Roundtable #7: Spotify, Adobe and Linkedin on How AI Changes The Future of Product & Design | E1097
Harry Stebbings (host), Scott Belsky (guest), Tomer Cohen (guest), Gustav Söderström (guest), Guest (brief laughter only) (guest)
In this episode of The Twenty Minute VC, featuring Harry Stebbings and Scott Belsky, Roundtable #7: Spotify, Adobe and Linkedin on How AI Changes The Future of Product & Design | E1097 explores spotify, Adobe, LinkedIn Reveal How AI Redefines Product, Design, Strategy Product leaders from Adobe, Spotify, and LinkedIn discuss how AI is shifting product development from UI-centric to AI-centric, where AI becomes the product and UI becomes the signal-capturing interface around it.
Spotify, Adobe, LinkedIn Reveal How AI Redefines Product, Design, Strategy
Product leaders from Adobe, Spotify, and LinkedIn discuss how AI is shifting product development from UI-centric to AI-centric, where AI becomes the product and UI becomes the signal-capturing interface around it.

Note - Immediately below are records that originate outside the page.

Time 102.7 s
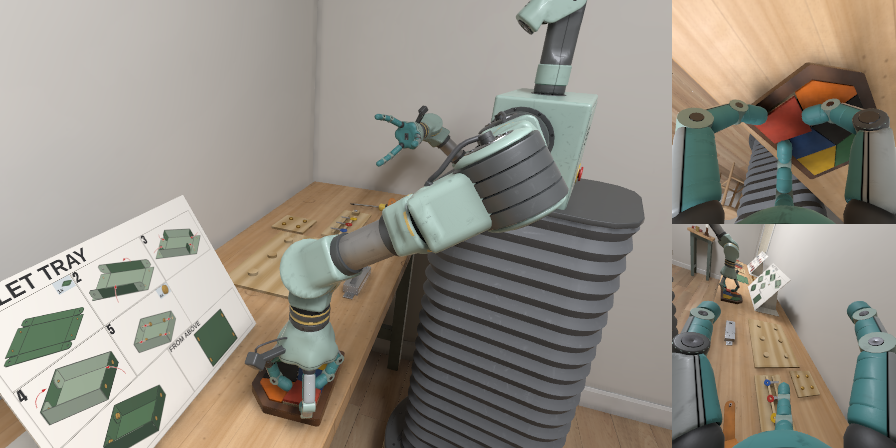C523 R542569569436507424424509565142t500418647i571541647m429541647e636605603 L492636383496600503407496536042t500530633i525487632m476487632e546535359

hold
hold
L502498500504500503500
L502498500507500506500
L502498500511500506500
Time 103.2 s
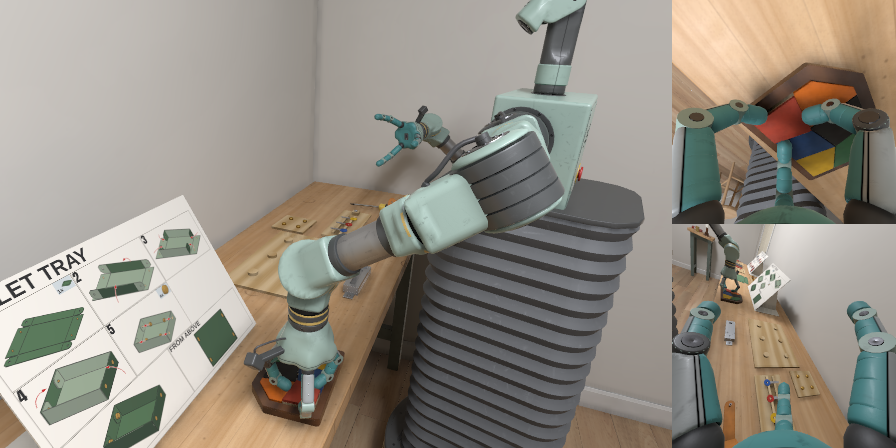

They argue that AI-first strategy must come from the CEO down, forcing teams to accept probabilistic, non-deterministic experiences, rethink design, and deeply understand models and data rather than delegating AI to a specialist team.
The conversation explores multi-model architectures, routing and cost optimization, proprietary vs. foundation models, and why owning high-quality, proprietary user data is a durable advantage.
They also examine how AI will disrupt business models (e.g., seat-based SaaS and hourly billing), what skills designers and product managers must build, and why incumbents may be unusually well-positioned in this particular platform shift.
Key Takeaways
Treat AI as the core product, not a feature you delegate.
The leaders argue that AI strategy must be driven from the top and embedded in every product decision; product teams can’t outsource AI thinking to a separate “AI team” if they want to remain relevant.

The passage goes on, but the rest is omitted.